Now we need to find an approximate maximum of the posterior. We'll save it to a pickle, and if we find that pickle, we won't recompute it.


In [22]:
def func(x):
    ll, _ = likob.logposterior_grad(x)
    
    return -np.inf if np.isnan(ll) else ll

def jac(x):
    _, j = likob.logposterior_grad(x)
    return j

def hess(x):
    return likob.hessian(x)

(How fast are we?)


In [23]:
%timeit func(likob.pstart)


100 loops, best of 3: 4.21 ms per loop

In [24]:
func(likob.pstart)


Out[24]:
1448.3784773835278

In [25]:
endpfile = psr + sfx + '-endp.pickle'

In [26]:
%%time
if not os.path.isfile(endpfile):
    # Use L-BFGS-B for larger problems
    endp = likob.pstart
    
    for iter in range(3):
        res = so.minimize(lambda x: -func(x),
                          endp,
                          jac=lambda x: -jac(x),
                          hess=None,
                          method='L-BFGS-B', options={'disp': True})

        endp = res['x']
    
    pickle.dump(endp,open(endpfile,'wb'))
else:
    endp = pickle.load(open(endpfile,'rb'))


CPU times: user 1.92 s, sys: 131 ms, total: 2.05 s
Wall time: 273 ms

The log likelihood is higher, as it should be.


In [28]:
func(endp)


Out[28]:
1470.9380283302928

Compute the hessian of the posterior around the maximum (for whitening MCMC jump proposal). Same story re pickle.


In [29]:
hessfile = psr + sfx + '-fullhessian.pickle'

In [30]:
%%time
if not os.path.isfile(hessfile):
    reslice = np.arange(0,nhyperpars)

    def partfunc(x):
        p = np.copy(endp)
        p[reslice] = x
        return likob.logposterior_grad(p)[0]

    ndhessdiag = nd.Hessdiag(func)
    ndparthess = nd.Hessian(partfunc)
    
    # Create a good-enough approximation for the Hessian
    nhdiag = ndhessdiag(endp)
    nhpart = ndparthess(endp[reslice])
    fullhessian = np.diag(nhdiag)
    fullhessian[:nhyperpars,:nhyperpars] = nhpart
    
    pickle.dump(fullhessian,open(hessfile,'wb'))
else:
    fullhessian = pickle.load(open(hessfile,'rb'))

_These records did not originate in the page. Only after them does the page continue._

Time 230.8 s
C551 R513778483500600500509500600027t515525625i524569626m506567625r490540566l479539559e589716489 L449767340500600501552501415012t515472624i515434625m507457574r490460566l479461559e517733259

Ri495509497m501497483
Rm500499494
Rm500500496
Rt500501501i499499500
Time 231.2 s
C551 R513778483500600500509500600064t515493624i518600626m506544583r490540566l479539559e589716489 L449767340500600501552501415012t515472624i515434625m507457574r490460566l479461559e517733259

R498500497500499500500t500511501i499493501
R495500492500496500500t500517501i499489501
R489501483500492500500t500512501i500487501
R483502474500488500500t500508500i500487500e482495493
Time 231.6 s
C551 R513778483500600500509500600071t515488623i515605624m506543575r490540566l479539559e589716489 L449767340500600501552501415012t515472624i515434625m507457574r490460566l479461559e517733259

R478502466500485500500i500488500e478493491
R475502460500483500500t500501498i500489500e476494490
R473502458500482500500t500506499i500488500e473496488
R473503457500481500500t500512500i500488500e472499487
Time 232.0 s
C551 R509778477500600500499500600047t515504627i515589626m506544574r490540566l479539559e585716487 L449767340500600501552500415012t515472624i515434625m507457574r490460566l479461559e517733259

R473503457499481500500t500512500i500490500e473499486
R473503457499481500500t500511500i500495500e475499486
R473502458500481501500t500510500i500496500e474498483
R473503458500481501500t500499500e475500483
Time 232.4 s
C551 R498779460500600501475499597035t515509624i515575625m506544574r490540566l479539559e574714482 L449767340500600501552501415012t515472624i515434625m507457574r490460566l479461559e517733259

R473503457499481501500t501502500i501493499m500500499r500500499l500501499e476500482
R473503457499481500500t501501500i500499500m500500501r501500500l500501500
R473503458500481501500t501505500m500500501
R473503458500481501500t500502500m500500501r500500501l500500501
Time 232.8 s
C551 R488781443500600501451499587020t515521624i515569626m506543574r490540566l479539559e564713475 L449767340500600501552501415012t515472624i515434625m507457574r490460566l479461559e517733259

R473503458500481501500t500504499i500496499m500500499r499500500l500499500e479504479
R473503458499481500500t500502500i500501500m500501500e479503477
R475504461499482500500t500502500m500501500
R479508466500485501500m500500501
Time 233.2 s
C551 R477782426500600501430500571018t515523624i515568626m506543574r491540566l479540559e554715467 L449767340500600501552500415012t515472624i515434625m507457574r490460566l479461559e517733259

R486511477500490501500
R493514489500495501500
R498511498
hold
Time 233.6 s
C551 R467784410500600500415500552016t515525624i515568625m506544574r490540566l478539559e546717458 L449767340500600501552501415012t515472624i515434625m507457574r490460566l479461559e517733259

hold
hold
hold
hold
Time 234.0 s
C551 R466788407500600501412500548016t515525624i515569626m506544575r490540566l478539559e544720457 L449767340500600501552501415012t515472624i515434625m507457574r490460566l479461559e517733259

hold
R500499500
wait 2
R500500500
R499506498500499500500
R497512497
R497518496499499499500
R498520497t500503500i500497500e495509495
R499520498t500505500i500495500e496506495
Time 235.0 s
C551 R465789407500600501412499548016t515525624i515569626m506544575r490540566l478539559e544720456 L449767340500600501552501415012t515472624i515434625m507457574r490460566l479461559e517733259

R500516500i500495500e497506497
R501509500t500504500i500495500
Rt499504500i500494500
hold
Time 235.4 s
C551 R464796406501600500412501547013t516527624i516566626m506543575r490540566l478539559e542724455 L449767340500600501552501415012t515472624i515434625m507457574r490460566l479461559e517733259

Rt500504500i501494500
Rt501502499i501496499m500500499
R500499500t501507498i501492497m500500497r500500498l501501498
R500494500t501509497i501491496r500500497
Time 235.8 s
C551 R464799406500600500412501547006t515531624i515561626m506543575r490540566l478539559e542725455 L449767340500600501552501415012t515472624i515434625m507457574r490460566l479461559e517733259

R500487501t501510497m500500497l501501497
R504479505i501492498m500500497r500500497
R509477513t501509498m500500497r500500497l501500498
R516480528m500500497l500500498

CPU times: user 37.7 s, sys: 2.31 s, total: 40 s
Wall time: 5.34 s

We create a whitened likelihood on top of the existing likelihood, using the hessian. It's parametrized differently, but should have the same value. We can check that.


In [31]:
likob.pstart = endp
wl = pic.whitenedLikelihood(likob,endp,-fullhessian)
wlps = wl.pstart

In [32]:
likob.logposterior(endp)


Out[32]:
1470.9380283302928

In [33]:
wl.likob.logposterior(wl.backward(wlps))


Out[33]:
1470.9380283302928

We're ready to run the NUTS sampler! Once again, we'll skip this if the relevant chain output file exists already. Note that runipy may mistakenly exit at the end of a long run. In that case, just run it again, and it will proceed using the saved files.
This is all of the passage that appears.